Shoppers are taking full advantage of the information they can access using their mobile devices. JiWire’s survey of US customers found that more than nine in 10 smartphone owners had used their device while at a physical store location. According to JiWire, both men and women who used in-store Wi-Fi on their phones were most often using it to compare prices, read customer reviews or hunt down coupons and other deals that could be used at the store’s physical location.
Much like Wi-Fi usage, the use of mobile payments also saw a significant increase in 2012. While only 37% of those polled reported using a mobile payment system in Q1 2012, by Q4 2012 that number had jumped to 51%.

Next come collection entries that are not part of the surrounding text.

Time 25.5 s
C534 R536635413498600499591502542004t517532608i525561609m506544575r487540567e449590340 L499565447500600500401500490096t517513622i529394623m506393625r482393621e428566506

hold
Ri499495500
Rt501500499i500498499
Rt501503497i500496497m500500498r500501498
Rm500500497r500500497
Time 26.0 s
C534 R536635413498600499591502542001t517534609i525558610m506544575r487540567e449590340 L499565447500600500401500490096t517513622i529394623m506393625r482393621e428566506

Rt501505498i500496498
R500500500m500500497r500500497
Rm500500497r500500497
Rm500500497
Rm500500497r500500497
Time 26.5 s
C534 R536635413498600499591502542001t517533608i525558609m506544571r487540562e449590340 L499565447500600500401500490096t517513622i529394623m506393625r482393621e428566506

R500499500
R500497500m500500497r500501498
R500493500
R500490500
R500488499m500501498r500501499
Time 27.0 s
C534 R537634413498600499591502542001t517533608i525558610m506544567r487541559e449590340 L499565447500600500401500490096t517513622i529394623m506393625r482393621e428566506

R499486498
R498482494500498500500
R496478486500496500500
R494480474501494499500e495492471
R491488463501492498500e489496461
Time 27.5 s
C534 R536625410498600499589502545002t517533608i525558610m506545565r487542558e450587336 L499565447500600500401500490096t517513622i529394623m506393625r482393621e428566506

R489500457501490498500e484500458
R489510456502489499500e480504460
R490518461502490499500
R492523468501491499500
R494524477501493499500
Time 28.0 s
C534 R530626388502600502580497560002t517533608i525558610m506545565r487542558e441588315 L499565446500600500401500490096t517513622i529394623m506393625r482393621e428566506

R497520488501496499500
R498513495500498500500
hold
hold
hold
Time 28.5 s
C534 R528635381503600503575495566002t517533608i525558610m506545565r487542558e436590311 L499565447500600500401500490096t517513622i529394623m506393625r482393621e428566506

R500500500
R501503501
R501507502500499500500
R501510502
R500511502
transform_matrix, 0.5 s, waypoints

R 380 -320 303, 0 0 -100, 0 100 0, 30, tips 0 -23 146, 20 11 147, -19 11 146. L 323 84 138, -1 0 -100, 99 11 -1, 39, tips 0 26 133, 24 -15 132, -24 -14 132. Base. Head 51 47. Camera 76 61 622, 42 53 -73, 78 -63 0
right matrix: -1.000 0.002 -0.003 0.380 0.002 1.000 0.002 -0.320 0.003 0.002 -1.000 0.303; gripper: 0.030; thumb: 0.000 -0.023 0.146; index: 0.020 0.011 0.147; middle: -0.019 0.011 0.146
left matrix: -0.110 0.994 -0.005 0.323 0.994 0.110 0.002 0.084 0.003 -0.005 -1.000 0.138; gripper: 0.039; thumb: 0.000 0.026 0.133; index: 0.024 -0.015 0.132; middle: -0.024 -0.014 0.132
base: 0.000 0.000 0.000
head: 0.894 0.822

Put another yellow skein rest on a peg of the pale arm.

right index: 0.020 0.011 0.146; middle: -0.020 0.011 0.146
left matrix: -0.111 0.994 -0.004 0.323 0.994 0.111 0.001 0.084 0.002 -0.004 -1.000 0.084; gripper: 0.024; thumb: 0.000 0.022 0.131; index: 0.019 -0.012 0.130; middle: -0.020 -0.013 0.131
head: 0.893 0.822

As of Q4 2012, PayPal held a distinct advantage over both Amazon Payments and Google Wallet as the mobile payment method of choice. About one-third of mobile Wi-Fi users had used PayPal during the 30 days preceding the poll, compared with 20% for Amazon and 10% for Google. Notably, the percentage of those who had never used a mobile payment system dropped to 29% in the last quarter of 2012, compared with 41% at the beginning of the year.
In order to take full advantage of mobile devices and mobile payment systems, retailers need to embrace an omnichannel approach that appears seamless to a customer, whether they’re using a smartphone, laptop, tablet or browsing the aisles of a store.
Mobile devices should be seen both as marketing tools and as a new way of collecting sales. eMarketer projects that proximity mobile payments in the US are set to explode, growing from $2.12 billion in 2013 to $62.24 billion in 2016.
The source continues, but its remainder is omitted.